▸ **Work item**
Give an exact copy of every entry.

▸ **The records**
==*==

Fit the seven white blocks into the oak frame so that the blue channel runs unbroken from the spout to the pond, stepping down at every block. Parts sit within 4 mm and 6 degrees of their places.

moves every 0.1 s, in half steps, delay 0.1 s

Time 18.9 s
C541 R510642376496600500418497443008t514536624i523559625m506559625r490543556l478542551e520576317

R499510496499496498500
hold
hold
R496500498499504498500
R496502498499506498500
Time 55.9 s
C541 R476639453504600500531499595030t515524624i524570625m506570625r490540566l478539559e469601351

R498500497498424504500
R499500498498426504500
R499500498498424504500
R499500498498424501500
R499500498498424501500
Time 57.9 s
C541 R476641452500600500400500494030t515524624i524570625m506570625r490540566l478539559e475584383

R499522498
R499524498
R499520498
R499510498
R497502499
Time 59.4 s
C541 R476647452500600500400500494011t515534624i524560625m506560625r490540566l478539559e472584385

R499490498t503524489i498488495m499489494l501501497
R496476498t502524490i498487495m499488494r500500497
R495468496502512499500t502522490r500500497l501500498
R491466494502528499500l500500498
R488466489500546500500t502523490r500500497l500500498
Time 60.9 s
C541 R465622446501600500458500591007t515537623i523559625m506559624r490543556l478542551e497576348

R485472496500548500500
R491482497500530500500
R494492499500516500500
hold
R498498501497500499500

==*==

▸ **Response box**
Fit the seven white blocks into the oak frame so that the blue channel runs unbroken from the spout to the pond, stepping down at every block. Parts sit within 4 mm and 6 degrees of their places.

moves every 0.1 s, in half steps, delay 0.1 s

Time 18.9 s
C541 R510642376496600500418497443008t514536624i523559625m506559625r490543556l478542551e520576317

R499510496499496498500
hold
hold
R496500498499504498500
R496502498499506498500
Time 55.9 s
C541 R476639453504600500531499595030t515524624i524570625m506570625r490540566l478539559e469601351

R498500497498424504500
R499500498498426504500
R499500498498424504500
R499500498498424501500
R499500498498424501500
Time 57.9 s
C541 R476641452500600500400500494030t515524624i524570625m506570625r490540566l478539559e475584383

R499522498
R499524498
R499520498
R499510498
R497502499
Time 59.4 s
C541 R476647452500600500400500494011t515534624i524560625m506560625r490540566l478539559e472584385

R499490498t503524489i498488495m499489494l501501497
R496476498t502524490i498487495m499488494r500500497
R495468496502512499500t502522490r500500497l501500498
R491466494502528499500l500500498
R488466489500546500500t502523490r500500497l500500498
Time 60.9 s
C541 R465622446501600500458500591007t515537623i523559625m506559624r490543556l478542551e497576348

R485472496500548500500
R491482497500530500500
R494492499500516500500
hold
R498498501497500499500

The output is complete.